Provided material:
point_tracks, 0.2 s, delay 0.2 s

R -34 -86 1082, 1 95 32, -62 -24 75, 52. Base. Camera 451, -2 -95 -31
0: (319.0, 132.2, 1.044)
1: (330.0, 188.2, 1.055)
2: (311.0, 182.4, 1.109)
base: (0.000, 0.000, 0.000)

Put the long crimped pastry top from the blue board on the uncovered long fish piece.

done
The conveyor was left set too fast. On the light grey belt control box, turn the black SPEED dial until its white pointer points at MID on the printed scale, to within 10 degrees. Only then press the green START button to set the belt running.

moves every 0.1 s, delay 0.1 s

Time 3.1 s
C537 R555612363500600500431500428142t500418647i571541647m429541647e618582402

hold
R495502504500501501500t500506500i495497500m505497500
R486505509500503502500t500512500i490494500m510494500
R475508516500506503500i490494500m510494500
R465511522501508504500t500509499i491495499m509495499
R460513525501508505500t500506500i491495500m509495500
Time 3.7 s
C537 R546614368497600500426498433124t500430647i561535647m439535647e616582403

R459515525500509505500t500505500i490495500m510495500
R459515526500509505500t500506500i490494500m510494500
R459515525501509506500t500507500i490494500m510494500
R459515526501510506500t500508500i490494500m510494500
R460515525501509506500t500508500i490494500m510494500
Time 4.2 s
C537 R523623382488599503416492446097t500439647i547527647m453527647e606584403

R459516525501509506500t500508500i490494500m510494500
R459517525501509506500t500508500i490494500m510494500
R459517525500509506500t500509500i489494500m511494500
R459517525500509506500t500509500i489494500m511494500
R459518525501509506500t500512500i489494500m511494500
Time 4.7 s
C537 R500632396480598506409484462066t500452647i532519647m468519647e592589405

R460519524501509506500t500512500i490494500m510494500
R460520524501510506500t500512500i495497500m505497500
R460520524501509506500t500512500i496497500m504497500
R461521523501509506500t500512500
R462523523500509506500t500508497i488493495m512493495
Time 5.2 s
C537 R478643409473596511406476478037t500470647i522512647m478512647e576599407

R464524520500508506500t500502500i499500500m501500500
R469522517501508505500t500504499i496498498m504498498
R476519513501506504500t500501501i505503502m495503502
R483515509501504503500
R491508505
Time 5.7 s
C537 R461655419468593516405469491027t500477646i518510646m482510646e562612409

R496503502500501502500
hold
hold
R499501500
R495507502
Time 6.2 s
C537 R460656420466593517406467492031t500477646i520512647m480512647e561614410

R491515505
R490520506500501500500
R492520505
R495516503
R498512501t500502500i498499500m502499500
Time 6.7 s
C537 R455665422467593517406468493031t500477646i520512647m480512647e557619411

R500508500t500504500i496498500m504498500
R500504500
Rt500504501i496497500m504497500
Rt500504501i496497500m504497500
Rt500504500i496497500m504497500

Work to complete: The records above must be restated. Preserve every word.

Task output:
point_tracks, 0.2 s, delay 0.2 s

R -34 -86 1082, 1 95 32, -62 -24 75, 52. Base. Camera 451, -2 -95 -31
0: (319.0, 132.2, 1.044)
1: (330.0, 188.2, 1.055)
2: (311.0, 182.4, 1.109)
base: (0.000, 0.000, 0.000)

Put the long crimped pastry top from the blue board on the uncovered long fish piece.

done
The conveyor was left set too fast. On the light grey belt control box, turn the black SPEED dial until its white pointer points at MID on the printed scale, to within 10 degrees. Only then press the green START button to set the belt running.

moves every 0.1 s, delay 0.1 s

Time 3.1 s
C537 R555612363500600500431500428142t500418647i571541647m429541647e618582402

hold
R495502504500501501500t500506500i495497500m505497500
R486505509500503502500t500512500i490494500m510494500
R475508516500506503500i490494500m510494500
R465511522501508504500t500509499i491495499m509495499
R460513525501508505500t500506500i491495500m509495500
Time 3.7 s
C537 R546614368497600500426498433124t500430647i561535647m439535647e616582403

R459515525500509505500t500505500i490495500m510495500
R459515526500509505500t500506500i490494500m510494500
R459515525501509506500t500507500i490494500m510494500
R459515526501510506500t500508500i490494500m510494500
R460515525501509506500t500508500i490494500m510494500
Time 4.2 s
C537 R523623382488599503416492446097t500439647i547527647m453527647e606584403

R459516525501509506500t500508500i490494500m510494500
R459517525501509506500t500508500i490494500m510494500
R459517525500509506500t500509500i489494500m511494500
R459517525500509506500t500509500i489494500m511494500
R459518525501509506500t500512500i489494500m511494500
Time 4.7 s
C537 R500632396480598506409484462066t500452647i532519647m468519647e592589405

R460519524501509506500t500512500i490494500m510494500
R460520524501510506500t500512500i495497500m505497500
R460520524501509506500t500512500i496497500m504497500
R461521523501509506500t500512500
R462523523500509506500t500508497i488493495m512493495
Time 5.2 s
C537 R478643409473596511406476478037t500470647i522512647m478512647e576599407

R464524520500508506500t500502500i499500500m501500500
R469522517501508505500t500504499i496498498m504498498
R476519513501506504500t500501501i505503502m495503502
R483515509501504503500
R491508505
Time 5.7 s
C537 R461655419468593516405469491027t500477646i518510646m482510646e562612409

R496503502500501502500
hold
hold
R499501500
R495507502
Time 6.2 s
C537 R460656420466593517406467492031t500477646i520512647m480512647e561614410

R491515505
R490520506500501500500
R492520505
R495516503
R498512501t500502500i498499500m502499500
Time 6.7 s
C537 R455665422467593517406468493031t500477646i520512647m480512647e557619411

R500508500t500504500i496498500m504498500
R500504500
Rt500504501i496497500m504497500
Rt500504501i496497500m504497500
Rt500504500i496497500m504497500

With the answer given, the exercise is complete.